While unlikely, I could see more wide-spread adoption of this concept if a large online company began using the approach. If Twitter for example decided to cut out all their bloat, simplify served graphics and assets, and invest in sustainable energy, I could see other high-profile internet companies following their lead.
It seems to me that it would eventually be possible, to build a relatively cheap system that can both soak up power and transmit/recieve data without any external wiring.
You could hook up a raspberry pi to a solar system, weatherproof it, then deploy it in the wild. Add a wireless "router" of some sort, and then you have a mobile broadcasting station.
Imagine a world where such systems are very cheap to build. Also -- imagine that they could be "networked" if they are in range. Finally, imagine hobbyists building out that network for fun. Maybe in neighborhoods, public parks, etc.

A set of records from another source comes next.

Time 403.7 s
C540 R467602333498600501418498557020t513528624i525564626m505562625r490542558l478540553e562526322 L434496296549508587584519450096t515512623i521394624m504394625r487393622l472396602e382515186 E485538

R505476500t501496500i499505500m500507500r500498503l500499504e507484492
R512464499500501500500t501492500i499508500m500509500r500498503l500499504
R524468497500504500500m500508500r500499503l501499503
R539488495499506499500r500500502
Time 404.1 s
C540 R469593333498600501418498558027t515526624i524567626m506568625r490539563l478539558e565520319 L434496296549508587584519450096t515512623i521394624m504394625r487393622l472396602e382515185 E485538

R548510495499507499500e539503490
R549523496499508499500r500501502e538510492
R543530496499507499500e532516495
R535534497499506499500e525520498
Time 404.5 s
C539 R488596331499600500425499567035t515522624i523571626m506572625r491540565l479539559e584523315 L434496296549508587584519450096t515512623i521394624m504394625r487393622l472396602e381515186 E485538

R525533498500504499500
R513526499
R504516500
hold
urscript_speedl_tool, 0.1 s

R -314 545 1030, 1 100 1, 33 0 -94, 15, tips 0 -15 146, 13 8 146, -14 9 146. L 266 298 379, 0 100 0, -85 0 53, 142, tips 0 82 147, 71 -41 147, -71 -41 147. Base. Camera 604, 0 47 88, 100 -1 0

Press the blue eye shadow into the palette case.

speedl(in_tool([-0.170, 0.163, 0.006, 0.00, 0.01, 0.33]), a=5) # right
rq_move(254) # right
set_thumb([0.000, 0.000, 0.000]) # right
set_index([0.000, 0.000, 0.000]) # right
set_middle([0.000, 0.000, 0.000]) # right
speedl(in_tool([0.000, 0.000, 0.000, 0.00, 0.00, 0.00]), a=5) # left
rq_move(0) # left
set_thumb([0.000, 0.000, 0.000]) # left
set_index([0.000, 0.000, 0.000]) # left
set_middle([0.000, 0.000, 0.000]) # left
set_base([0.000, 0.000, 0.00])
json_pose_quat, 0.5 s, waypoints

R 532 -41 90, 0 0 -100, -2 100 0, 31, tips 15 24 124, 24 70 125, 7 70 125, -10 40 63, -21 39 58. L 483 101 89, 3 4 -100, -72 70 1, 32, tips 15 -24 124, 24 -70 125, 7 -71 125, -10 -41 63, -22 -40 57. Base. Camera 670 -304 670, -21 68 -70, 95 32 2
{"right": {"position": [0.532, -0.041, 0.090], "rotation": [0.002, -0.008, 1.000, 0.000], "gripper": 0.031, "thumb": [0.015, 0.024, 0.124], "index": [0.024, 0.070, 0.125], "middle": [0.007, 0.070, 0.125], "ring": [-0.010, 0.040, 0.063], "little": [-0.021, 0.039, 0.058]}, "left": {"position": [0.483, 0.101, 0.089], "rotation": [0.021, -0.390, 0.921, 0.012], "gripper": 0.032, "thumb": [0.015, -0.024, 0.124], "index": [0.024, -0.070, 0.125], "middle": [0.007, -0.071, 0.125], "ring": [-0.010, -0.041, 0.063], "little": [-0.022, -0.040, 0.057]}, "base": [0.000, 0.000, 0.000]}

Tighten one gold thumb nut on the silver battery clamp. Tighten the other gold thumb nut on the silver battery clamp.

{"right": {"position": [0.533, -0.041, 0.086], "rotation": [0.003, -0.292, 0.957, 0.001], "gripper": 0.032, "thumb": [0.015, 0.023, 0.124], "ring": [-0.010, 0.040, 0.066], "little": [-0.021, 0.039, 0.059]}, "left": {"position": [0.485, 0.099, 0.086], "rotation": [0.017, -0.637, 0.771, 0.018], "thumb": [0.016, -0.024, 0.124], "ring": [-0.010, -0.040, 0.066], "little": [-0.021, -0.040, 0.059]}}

Imagine the technology greatly improves and gets even cheaper. These are plastered everywhere, by everyone. They can transmit and receive data very quickly, over reasonably far distances.
Maybe it becomes an off-grid anarchist internet. :)
See "brutalist" websites. At the start it was very similar in spirit with this website: raw, functional, rejecting looks for something you appreciate in a different way. Now: ugly, full of js, heavy.
(In this case, the tangible benefits are highly debatable, especially since we moved on from CRT monitors - although I'd be interested to see data from OLED displays)
well, if the sub-culture takes off among young people then it could supplant selfies as the means by which people broadcast what they are doing 'right now' ... interestingly that would drive down interest in going viral as a sudden spike in visitors could kill someone's site until the next day
if it ends up being very easy to run a solar powered website- i.e. if it turns out the process can be refined and simplified nicely- then lots of places would do it since its cheaper and cool. but im sure lots of typical business constraints (uptime for instance) would dictate that lots of companies will never do it.
Can anyone here think of [...]
how [...] this experiment
could [be] squeezed into
a form [...] as the next
big [...] thing?
This is definitely firmly in the "Internet of Things" genre of niche interests. Remote power monitoring and other system diagnostics for systems designed to account for expected faults, and manage their own capacity to operate, for sure are useful for internet managed consumer appliances.
Right now we only think in terms of wi-fi routers and phones, but when 4 out of 5 useless gadgets (oh boy! internet-enabled shampoo bottles that also can advertise hair gel! yaayy!) have a battery and 5G internet, an RSS/JSON/XML feed of their status will be abundantly relevant.
To... someone. Probably not me, but I'm sure someone will want this.
I'm just curious to know how my prediction that this won't grow any larger than it is today could be wrong.